About the job
Embracing the benefits of remote work, we at Tecsys promote a digital-first culture that enhances employee morale, boosts productivity, and reduces the environmental impact associated with commuting. Our commitment to remote work is complemented by our well-equipped offices and collaborative spaces, offering flexibility for our team to work in the most productive manner possible.
About Us
Tecsys is a rapidly growing innovator in supply chain solutions, serving leading healthcare systems, hospitals, pharmacies, distributors, retailers, and 3PLs. We partner with industry leaders to revolutionize their supply chains through cutting-edge technology. If you enjoy overcoming challenges and are eager for continuous learning, Tecsys may be the perfect place for you!
About the Role
We are seeking a Site Reliability Engineer to join our Network and Security Operations Center (NOC), which is integral to ensuring platform reliability for our mission-critical SaaS environments. In this role, you will be responsible for maintaining, optimizing, and ensuring the reliability and performance of our cloud infrastructure across AWS and Kubernetes. Your focus will be on automation, observability, and continuous improvement. This position combines reliability engineering with incident command, granting you significant ownership of uptime, performance, and innovation. You will join a team of highly skilled professionals who value creative problem-solving, operational excellence, and continual enhancement through automation and resilience engineering.
Your Responsibilities
- Collaborate with Engineering teams to support services pre-launch through system design consulting, software platform development, capacity planning, and launch reviews.

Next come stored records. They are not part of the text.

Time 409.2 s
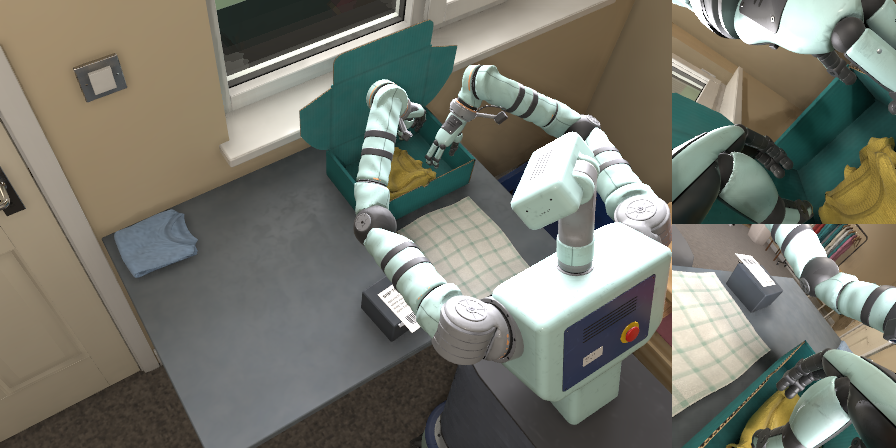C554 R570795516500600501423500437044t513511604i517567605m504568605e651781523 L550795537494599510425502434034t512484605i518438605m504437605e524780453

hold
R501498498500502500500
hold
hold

- Drive innovation: Identify issues, propose creative solutions, and implement initiatives to simplify, scale, and strengthen the platform.
- Monitor and maintain live services by evaluating availability, latency, and overall system health.

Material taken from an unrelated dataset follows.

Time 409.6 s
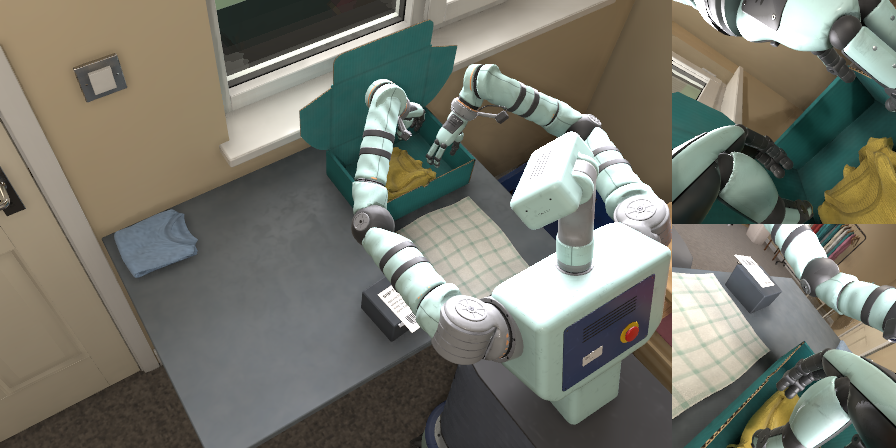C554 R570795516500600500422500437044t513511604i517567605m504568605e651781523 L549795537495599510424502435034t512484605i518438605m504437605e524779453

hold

- Enhance observability: Expand monitoring and alerting with Datadog; define SLOs/SLIs and create actionable dashboards to promote reliability.
- Automate processes: Develop and improve internal tools, IaC frameworks, and pipelines (e.g., Terraform, GitLab CI/CD) to minimize manual intervention and enable self-healing systems.
- Achieve sustainable system scaling through automation and advocate for changes that enhance reliability and velocity.
- Function as an orchestrator using Amazon Kiro: Execute multiple activities concurrently leveraging AI agents to expedite processes while personally validating outcomes.